Jimmy stared at the intruder blankly. For answer, two small hands were thrust out toward him and an impatient little voice was commanding him to "Come, dance." He heard Alfred's laughter. He had no intention of accommodating the small person in this or any other matter, yet, before he realised quite how it had happened, he was two-stepping up and down the grass to her piping little voice; nor did she release him until the perspiration came rolling from his forehead; and, horror of horrors, his one-time friend, Alfred, seemed to find this amusing, and laughed louder and louder when Jimmy sank by his side exhausted.
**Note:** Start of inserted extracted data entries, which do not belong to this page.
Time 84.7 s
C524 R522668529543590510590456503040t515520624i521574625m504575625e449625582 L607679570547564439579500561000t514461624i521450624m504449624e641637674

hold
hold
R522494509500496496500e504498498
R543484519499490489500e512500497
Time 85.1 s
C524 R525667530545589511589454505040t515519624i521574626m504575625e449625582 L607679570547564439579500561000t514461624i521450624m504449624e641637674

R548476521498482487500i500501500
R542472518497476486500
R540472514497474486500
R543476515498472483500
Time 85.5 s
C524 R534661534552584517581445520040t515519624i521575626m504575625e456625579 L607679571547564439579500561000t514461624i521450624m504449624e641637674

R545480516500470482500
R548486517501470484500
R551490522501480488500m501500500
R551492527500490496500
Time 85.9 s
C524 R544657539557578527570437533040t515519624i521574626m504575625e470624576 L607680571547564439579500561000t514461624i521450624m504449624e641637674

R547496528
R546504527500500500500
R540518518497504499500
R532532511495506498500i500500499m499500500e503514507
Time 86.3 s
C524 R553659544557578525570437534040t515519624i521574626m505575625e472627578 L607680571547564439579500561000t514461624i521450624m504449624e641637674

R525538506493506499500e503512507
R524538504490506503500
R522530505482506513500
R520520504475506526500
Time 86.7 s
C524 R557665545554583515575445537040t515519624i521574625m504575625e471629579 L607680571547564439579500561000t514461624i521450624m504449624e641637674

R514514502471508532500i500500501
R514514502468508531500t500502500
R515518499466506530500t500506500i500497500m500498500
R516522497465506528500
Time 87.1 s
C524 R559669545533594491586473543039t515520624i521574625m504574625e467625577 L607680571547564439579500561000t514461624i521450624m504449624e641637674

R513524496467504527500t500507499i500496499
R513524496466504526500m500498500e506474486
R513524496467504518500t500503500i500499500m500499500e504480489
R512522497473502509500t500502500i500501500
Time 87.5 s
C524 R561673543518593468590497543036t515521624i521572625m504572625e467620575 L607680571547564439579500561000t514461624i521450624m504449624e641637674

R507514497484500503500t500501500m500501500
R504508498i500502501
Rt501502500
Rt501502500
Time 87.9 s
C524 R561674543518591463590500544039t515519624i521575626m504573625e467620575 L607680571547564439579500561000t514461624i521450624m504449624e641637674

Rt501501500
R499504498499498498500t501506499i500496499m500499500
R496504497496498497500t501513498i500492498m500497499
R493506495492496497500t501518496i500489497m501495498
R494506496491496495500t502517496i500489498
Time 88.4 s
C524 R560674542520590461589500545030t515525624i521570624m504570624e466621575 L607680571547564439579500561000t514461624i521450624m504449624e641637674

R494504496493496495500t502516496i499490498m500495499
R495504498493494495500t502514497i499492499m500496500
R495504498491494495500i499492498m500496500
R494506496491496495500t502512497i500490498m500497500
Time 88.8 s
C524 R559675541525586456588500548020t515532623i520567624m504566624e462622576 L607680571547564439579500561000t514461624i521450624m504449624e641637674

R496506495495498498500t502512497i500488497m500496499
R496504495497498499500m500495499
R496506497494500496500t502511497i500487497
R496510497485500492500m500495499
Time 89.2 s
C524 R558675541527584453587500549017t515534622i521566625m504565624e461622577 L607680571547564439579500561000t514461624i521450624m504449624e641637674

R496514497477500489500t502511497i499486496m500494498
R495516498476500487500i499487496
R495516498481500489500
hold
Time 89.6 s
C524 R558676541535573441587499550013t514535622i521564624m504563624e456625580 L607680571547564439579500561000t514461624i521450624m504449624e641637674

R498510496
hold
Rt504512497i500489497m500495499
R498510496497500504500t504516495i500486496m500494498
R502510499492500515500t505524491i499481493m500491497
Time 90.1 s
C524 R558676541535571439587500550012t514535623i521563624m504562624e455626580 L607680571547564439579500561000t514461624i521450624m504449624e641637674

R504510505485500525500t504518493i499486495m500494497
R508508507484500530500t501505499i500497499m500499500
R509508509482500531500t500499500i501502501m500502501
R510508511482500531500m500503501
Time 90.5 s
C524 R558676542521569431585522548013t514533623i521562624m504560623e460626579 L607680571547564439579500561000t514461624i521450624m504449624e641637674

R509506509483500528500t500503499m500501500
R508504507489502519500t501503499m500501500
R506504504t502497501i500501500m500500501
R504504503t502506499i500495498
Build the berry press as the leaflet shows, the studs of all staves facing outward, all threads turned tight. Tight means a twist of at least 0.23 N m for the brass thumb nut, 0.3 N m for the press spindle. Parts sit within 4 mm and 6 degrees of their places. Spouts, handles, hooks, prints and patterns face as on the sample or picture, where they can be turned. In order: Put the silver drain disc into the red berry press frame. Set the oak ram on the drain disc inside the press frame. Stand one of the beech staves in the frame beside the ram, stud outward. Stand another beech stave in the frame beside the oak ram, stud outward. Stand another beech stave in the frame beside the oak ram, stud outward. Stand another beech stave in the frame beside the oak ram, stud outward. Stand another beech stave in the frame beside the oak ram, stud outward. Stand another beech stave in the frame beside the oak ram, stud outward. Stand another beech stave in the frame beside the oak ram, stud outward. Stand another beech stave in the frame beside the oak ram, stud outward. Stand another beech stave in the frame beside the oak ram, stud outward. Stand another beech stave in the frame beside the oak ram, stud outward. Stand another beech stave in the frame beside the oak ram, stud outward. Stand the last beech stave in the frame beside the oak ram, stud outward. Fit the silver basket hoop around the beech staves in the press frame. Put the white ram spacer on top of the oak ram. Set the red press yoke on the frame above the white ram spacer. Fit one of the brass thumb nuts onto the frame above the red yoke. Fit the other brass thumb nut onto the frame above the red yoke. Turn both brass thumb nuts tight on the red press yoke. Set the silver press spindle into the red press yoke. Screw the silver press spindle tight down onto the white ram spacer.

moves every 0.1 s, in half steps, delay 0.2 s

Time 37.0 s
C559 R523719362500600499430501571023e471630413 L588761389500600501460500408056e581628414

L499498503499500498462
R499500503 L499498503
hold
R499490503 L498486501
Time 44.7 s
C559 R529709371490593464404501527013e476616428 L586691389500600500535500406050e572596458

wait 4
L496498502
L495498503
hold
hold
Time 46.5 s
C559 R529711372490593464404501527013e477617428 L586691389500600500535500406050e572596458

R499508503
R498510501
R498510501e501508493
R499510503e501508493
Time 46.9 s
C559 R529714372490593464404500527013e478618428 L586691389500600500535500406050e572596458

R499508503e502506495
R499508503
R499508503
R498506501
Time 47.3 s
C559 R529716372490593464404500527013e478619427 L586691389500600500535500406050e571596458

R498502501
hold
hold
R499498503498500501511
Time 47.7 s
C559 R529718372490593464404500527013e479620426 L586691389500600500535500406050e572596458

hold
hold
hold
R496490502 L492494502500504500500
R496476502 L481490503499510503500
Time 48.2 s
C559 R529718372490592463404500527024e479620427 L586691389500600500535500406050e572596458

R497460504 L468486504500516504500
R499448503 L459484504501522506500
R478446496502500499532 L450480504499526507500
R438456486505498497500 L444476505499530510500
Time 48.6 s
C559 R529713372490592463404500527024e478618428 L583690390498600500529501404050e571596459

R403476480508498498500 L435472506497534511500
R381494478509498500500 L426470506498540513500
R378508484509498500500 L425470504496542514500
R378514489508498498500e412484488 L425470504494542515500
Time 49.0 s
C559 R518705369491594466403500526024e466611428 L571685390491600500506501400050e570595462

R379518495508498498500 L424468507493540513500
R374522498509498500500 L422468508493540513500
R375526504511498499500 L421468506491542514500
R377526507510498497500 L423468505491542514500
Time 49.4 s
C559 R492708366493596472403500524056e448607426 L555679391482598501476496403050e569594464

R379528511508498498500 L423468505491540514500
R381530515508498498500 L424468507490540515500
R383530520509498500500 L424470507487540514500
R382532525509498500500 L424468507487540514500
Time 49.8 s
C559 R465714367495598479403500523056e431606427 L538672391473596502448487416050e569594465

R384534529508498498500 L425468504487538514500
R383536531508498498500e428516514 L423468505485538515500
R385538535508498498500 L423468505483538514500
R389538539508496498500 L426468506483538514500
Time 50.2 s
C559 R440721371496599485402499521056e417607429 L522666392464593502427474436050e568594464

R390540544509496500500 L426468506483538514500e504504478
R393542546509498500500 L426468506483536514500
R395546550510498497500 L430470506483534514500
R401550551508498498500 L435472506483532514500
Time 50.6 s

When Jimmy was again able to think consecutively, he concluded that considerable conversation must have taken place between Alfred and the small one, while he was recovering his breath and re-adjusting his wilted neckwear. He was now thrown into a fresh panic by an exclamation from the excitable Zoie.

"You must both meet my friend, Aggie Darling," she was saying. "I am bringing her with me to the hop to-night. She is not at all like me. You will like her dreadfully." She smiled at Jimmy as though she were conferring a great favour upon him.

"Like her dreadfully," commented Jimmy to himself. "It was just the kind of expression one might expect from a mind in such disorder as hers. 'Systematise Alfred's life,' indeed!"

There was more nonsensical chatter, or so it seemed to Jimmy, then Zoie and Alfred rose to go, and Jimmy was told by both of them that he was to put in an appearance at the Fraternity "hop" that night.

"I'll see you at dinner," called Alfred gaily over his shoulder and Jimmy was left to grapple with his first disappointment at his friend's lack of discrimination.

"It's her fault," concluded Jimmy, as he lifted himself heavily off the bench and started down the campus, resolved to console himself with food.